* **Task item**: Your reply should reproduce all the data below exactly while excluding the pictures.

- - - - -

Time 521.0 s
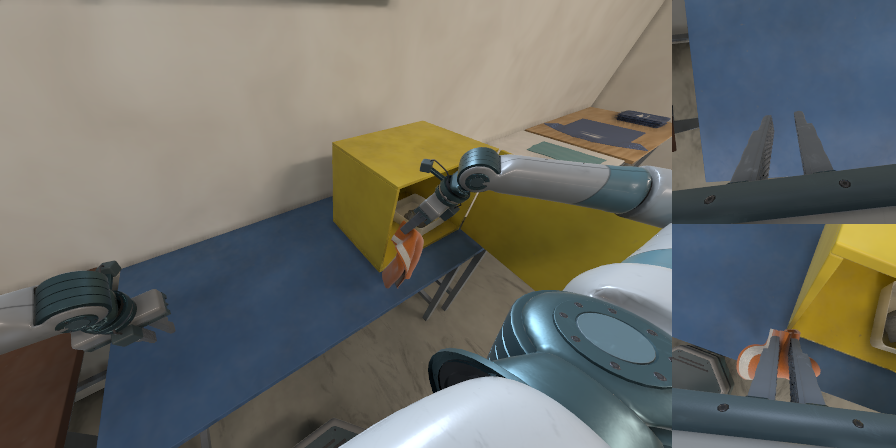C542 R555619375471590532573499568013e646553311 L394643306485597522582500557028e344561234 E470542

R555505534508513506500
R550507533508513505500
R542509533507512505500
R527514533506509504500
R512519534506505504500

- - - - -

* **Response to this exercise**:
Time 521.0 s
C542 R555619375471590532573499568013e646553311 L394643306485597522582500557028e344561234 E470542

R555505534508513506500
R550507533508513505500
R542509533507512505500
R527514533506509504500
R512519534506505504500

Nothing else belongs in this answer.